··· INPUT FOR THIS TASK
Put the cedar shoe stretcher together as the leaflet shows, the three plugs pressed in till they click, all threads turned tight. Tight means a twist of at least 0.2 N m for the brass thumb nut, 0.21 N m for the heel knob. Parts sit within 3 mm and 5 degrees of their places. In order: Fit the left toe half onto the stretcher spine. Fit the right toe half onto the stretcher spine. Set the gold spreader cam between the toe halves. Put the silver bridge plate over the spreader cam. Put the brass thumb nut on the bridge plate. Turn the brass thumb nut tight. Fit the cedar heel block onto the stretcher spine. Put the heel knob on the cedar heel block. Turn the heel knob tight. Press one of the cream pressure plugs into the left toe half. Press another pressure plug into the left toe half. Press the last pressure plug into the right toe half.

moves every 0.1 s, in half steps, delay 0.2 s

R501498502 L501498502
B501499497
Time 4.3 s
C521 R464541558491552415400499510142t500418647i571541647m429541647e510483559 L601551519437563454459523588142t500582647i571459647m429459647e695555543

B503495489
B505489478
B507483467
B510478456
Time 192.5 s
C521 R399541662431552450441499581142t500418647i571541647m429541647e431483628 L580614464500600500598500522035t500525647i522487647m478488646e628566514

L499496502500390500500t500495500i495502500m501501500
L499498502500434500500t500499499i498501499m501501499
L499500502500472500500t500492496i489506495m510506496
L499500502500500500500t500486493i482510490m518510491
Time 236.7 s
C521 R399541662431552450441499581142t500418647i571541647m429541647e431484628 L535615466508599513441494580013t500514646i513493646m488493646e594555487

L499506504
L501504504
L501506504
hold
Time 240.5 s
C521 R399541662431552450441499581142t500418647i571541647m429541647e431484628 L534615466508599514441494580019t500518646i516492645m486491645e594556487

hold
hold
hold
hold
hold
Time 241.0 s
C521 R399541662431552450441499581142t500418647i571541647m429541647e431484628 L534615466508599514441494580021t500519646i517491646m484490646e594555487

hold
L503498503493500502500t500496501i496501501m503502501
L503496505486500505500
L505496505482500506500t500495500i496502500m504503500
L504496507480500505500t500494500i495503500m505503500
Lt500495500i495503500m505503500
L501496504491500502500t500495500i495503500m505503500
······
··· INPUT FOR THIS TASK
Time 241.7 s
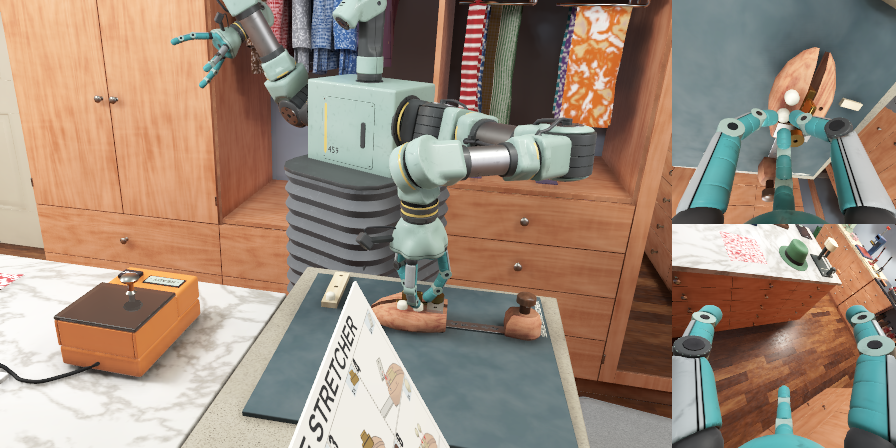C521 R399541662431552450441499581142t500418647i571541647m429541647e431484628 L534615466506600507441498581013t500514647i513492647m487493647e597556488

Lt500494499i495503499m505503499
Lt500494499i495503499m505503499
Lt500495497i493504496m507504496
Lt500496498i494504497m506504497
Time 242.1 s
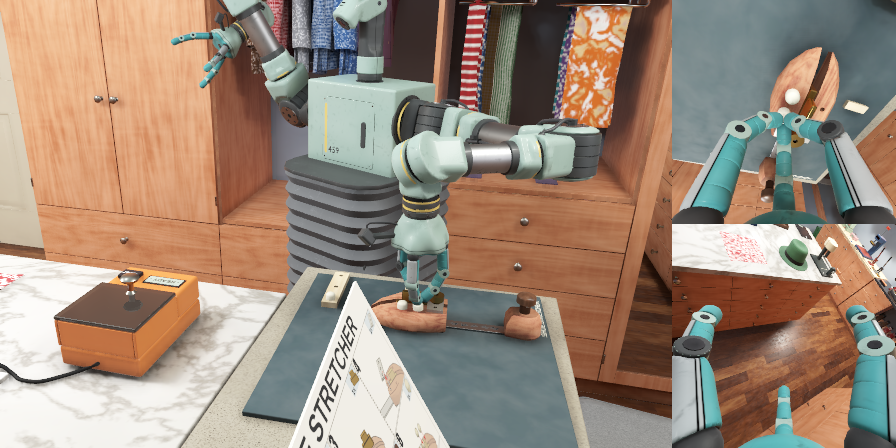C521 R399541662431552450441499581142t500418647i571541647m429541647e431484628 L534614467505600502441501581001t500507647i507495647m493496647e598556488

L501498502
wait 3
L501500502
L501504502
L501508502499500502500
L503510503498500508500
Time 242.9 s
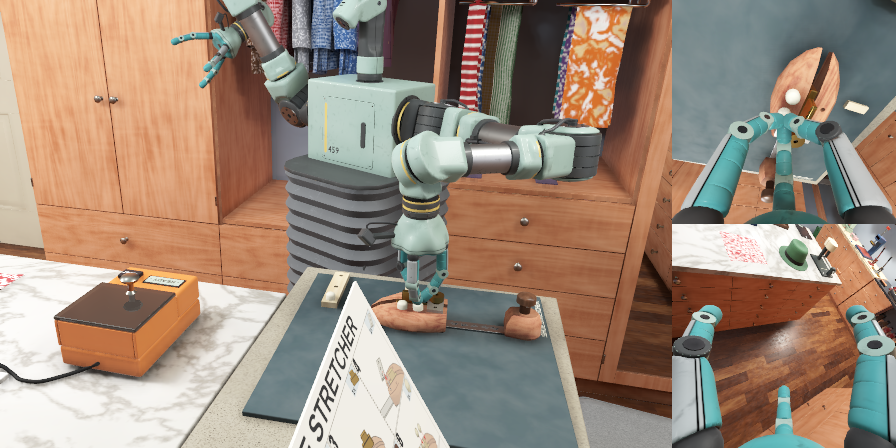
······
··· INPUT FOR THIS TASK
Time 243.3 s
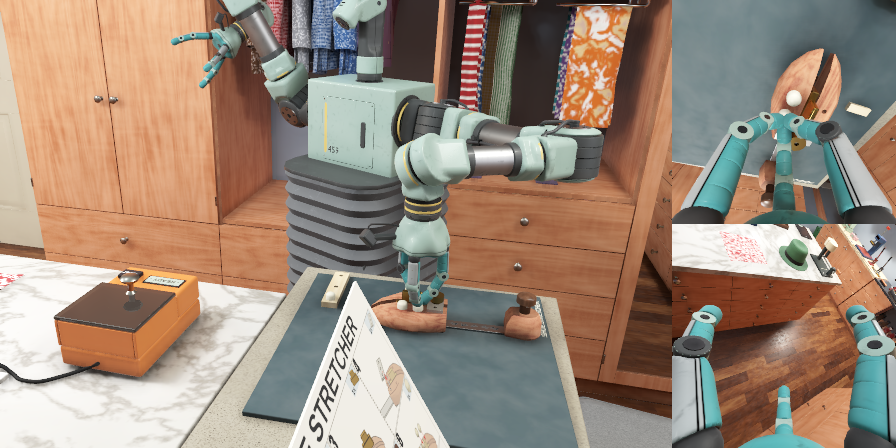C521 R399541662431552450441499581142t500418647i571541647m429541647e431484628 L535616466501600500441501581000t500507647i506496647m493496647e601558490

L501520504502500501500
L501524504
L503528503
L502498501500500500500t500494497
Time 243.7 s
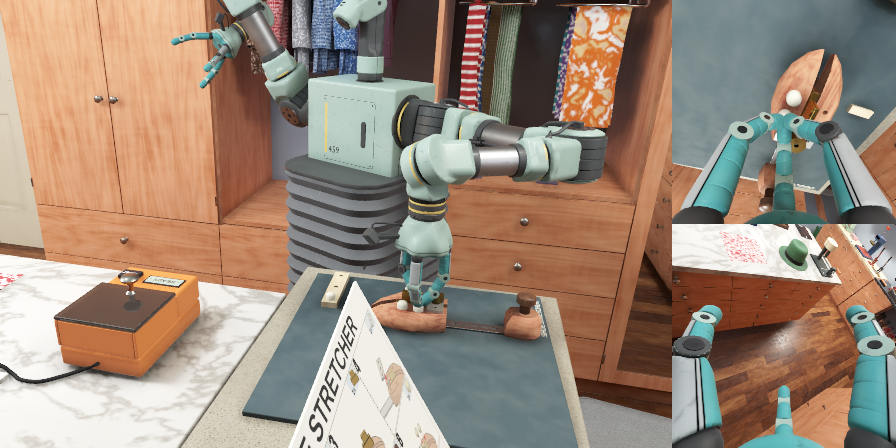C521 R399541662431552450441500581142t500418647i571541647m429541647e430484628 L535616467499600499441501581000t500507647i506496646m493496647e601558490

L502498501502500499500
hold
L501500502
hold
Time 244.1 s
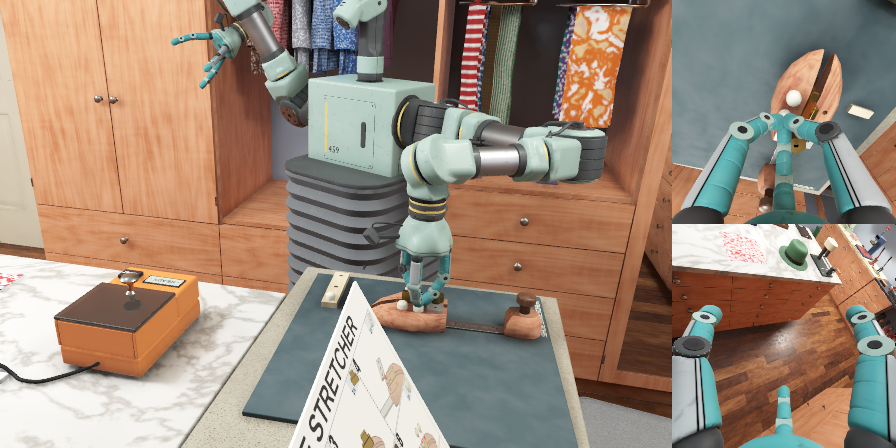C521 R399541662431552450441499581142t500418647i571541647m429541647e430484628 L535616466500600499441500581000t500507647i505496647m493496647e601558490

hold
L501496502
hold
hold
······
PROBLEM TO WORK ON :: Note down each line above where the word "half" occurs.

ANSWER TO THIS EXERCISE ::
Put the cedar shoe stretcher together as the leaflet shows, the three plugs pressed in till they click, all threads turned tight. Tight means a twist of at least 0.2 N m for the brass thumb nut, 0.21 N m for the heel knob. Parts sit within 3 mm and 5 degrees of their places. In order: Fit the left toe half onto the stretcher spine. Fit the right toe half onto the stretcher spine. Set the gold spreader cam between the toe halves. Put the silver bridge plate over the spreader cam. Put the brass thumb nut on the bridge plate. Turn the brass thumb nut tight. Fit the cedar heel block onto the stretcher spine. Put the heel knob on the cedar heel block. Turn the heel knob tight. Press one of the cream pressure plugs into the left toe half. Press another pressure plug into the left toe half. Press the last pressure plug into the right toe half.
moves every 0.1 s, in half steps, delay 0.2 s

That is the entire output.